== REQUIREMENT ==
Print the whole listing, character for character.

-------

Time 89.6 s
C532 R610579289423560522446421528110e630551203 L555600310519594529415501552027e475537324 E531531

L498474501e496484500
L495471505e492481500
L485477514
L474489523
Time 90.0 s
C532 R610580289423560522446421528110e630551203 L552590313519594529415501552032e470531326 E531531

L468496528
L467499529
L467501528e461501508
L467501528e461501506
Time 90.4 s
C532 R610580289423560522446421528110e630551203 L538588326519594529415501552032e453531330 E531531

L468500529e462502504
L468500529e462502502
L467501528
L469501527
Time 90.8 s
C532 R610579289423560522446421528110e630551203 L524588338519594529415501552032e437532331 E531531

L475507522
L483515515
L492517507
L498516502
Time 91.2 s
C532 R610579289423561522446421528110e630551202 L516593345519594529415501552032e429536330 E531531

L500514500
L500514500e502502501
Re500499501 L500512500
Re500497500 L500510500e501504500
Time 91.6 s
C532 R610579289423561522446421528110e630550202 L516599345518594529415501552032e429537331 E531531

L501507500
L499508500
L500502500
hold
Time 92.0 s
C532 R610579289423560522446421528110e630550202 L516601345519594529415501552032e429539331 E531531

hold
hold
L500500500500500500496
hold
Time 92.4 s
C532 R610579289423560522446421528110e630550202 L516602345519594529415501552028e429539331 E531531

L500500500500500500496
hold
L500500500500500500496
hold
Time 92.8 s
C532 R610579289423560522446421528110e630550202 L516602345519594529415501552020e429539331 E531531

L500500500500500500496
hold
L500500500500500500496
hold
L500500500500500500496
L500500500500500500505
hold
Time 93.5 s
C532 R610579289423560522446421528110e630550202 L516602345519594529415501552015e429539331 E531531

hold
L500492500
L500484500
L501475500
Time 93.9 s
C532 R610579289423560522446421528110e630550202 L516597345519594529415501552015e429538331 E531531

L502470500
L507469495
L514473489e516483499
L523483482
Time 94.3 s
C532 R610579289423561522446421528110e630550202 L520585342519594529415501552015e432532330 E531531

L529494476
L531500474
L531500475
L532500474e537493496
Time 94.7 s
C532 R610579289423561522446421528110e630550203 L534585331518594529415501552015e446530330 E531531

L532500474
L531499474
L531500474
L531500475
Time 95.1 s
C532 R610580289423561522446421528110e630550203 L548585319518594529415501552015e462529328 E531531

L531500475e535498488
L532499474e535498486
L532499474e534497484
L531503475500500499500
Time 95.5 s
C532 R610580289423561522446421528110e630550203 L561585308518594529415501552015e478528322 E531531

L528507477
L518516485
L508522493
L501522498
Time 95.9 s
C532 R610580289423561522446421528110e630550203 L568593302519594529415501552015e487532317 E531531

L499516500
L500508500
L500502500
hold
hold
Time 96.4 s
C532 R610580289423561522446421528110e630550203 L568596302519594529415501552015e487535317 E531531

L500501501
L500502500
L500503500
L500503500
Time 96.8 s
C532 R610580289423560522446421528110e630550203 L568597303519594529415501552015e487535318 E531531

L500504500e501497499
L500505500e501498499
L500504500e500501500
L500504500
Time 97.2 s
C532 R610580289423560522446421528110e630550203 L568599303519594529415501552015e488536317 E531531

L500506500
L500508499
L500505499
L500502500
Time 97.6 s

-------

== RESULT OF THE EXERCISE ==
Time 89.6 s
C532 R610579289423560522446421528110e630551203 L555600310519594529415501552027e475537324 E531531

L498474501e496484500
L495471505e492481500
L485477514
L474489523
Time 90.0 s
C532 R610580289423560522446421528110e630551203 L552590313519594529415501552032e470531326 E531531

L468496528
L467499529
L467501528e461501508
L467501528e461501506
Time 90.4 s
C532 R610580289423560522446421528110e630551203 L538588326519594529415501552032e453531330 E531531

L468500529e462502504
L468500529e462502502
L467501528
L469501527
Time 90.8 s
C532 R610579289423560522446421528110e630551203 L524588338519594529415501552032e437532331 E531531

L475507522
L483515515
L492517507
L498516502
Time 91.2 s
C532 R610579289423561522446421528110e630551202 L516593345519594529415501552032e429536330 E531531

L500514500
L500514500e502502501
Re500499501 L500512500
Re500497500 L500510500e501504500
Time 91.6 s
C532 R610579289423561522446421528110e630550202 L516599345518594529415501552032e429537331 E531531

L501507500
L499508500
L500502500
hold
Time 92.0 s
C532 R610579289423560522446421528110e630550202 L516601345519594529415501552032e429539331 E531531

hold
hold
L500500500500500500496
hold
Time 92.4 s
C532 R610579289423560522446421528110e630550202 L516602345519594529415501552028e429539331 E531531

L500500500500500500496
hold
L500500500500500500496
hold
Time 92.8 s
C532 R610579289423560522446421528110e630550202 L516602345519594529415501552020e429539331 E531531

L500500500500500500496
hold
L500500500500500500496
hold
L500500500500500500496
L500500500500500500505
hold
Time 93.5 s
C532 R610579289423560522446421528110e630550202 L516602345519594529415501552015e429539331 E531531

hold
L500492500
L500484500
L501475500
Time 93.9 s
C532 R610579289423560522446421528110e630550202 L516597345519594529415501552015e429538331 E531531

L502470500
L507469495
L514473489e516483499
L523483482
Time 94.3 s
C532 R610579289423561522446421528110e630550202 L520585342519594529415501552015e432532330 E531531

L529494476
L531500474
L531500475
L532500474e537493496
Time 94.7 s
C532 R610579289423561522446421528110e630550203 L534585331518594529415501552015e446530330 E531531

L532500474
L531499474
L531500474
L531500475
Time 95.1 s
C532 R610580289423561522446421528110e630550203 L548585319518594529415501552015e462529328 E531531

L531500475e535498488
L532499474e535498486
L532499474e534497484
L531503475500500499500
Time 95.5 s
C532 R610580289423561522446421528110e630550203 L561585308518594529415501552015e478528322 E531531

L528507477
L518516485
L508522493
L501522498
Time 95.9 s
C532 R610580289423561522446421528110e630550203 L568593302519594529415501552015e487532317 E531531

L499516500
L500508500
L500502500
hold
hold
Time 96.4 s
C532 R610580289423561522446421528110e630550203 L568596302519594529415501552015e487535317 E531531

L500501501
L500502500
L500503500
L500503500
Time 96.8 s
C532 R610580289423560522446421528110e630550203 L568597303519594529415501552015e487535318 E531531

L500504500e501497499
L500505500e501498499
L500504500e500501500
L500504500
Time 97.2 s
C532 R610580289423560522446421528110e630550203 L568599303519594529415501552015e488536317 E531531

L500506500
L500508499
L500505499
L500502500
Time 97.6 s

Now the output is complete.